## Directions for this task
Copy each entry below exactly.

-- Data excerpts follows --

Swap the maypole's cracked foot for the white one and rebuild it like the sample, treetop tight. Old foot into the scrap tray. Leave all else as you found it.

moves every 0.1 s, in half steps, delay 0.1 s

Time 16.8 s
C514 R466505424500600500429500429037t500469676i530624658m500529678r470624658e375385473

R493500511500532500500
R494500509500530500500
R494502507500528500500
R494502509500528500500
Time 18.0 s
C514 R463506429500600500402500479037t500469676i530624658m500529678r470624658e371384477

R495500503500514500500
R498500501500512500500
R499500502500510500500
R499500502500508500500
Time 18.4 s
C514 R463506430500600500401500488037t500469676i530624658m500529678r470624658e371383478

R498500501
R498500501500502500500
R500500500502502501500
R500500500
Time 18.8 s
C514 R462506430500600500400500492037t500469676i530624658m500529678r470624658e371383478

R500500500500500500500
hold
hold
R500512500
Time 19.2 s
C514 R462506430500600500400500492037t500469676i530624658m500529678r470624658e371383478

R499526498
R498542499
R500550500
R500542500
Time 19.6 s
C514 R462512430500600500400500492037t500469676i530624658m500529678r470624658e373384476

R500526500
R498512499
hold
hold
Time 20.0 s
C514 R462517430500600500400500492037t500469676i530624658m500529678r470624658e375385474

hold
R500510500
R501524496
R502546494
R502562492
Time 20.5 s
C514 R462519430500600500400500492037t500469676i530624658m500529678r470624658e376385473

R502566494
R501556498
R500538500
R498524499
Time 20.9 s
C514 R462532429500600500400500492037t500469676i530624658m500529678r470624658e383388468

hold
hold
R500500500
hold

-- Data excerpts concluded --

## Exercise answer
Swap the maypole's cracked foot for the white one and rebuild it like the sample, treetop tight. Old foot into the scrap tray. Leave all else as you found it.

moves every 0.1 s, in half steps, delay 0.1 s

Time 16.8 s
C514 R466505424500600500429500429037t500469676i530624658m500529678r470624658e375385473

R493500511500532500500
R494500509500530500500
R494502507500528500500
R494502509500528500500
Time 18.0 s
C514 R463506429500600500402500479037t500469676i530624658m500529678r470624658e371384477

R495500503500514500500
R498500501500512500500
R499500502500510500500
R499500502500508500500
Time 18.4 s
C514 R463506430500600500401500488037t500469676i530624658m500529678r470624658e371383478

R498500501
R498500501500502500500
R500500500502502501500
R500500500
Time 18.8 s
C514 R462506430500600500400500492037t500469676i530624658m500529678r470624658e371383478

R500500500500500500500
hold
hold
R500512500
Time 19.2 s
C514 R462506430500600500400500492037t500469676i530624658m500529678r470624658e371383478

R499526498
R498542499
R500550500
R500542500
Time 19.6 s
C514 R462512430500600500400500492037t500469676i530624658m500529678r470624658e373384476

R500526500
R498512499
hold
hold
Time 20.0 s
C514 R462517430500600500400500492037t500469676i530624658m500529678r470624658e375385474

hold
R500510500
R501524496
R502546494
R502562492
Time 20.5 s
C514 R462519430500600500400500492037t500469676i530624658m500529678r470624658e376385473

R502566494
R501556498
R500538500
R498524499
Time 20.9 s
C514 R462532429500600500400500492037t500469676i530624658m500529678r470624658e383388468

hold
hold
R500500500
hold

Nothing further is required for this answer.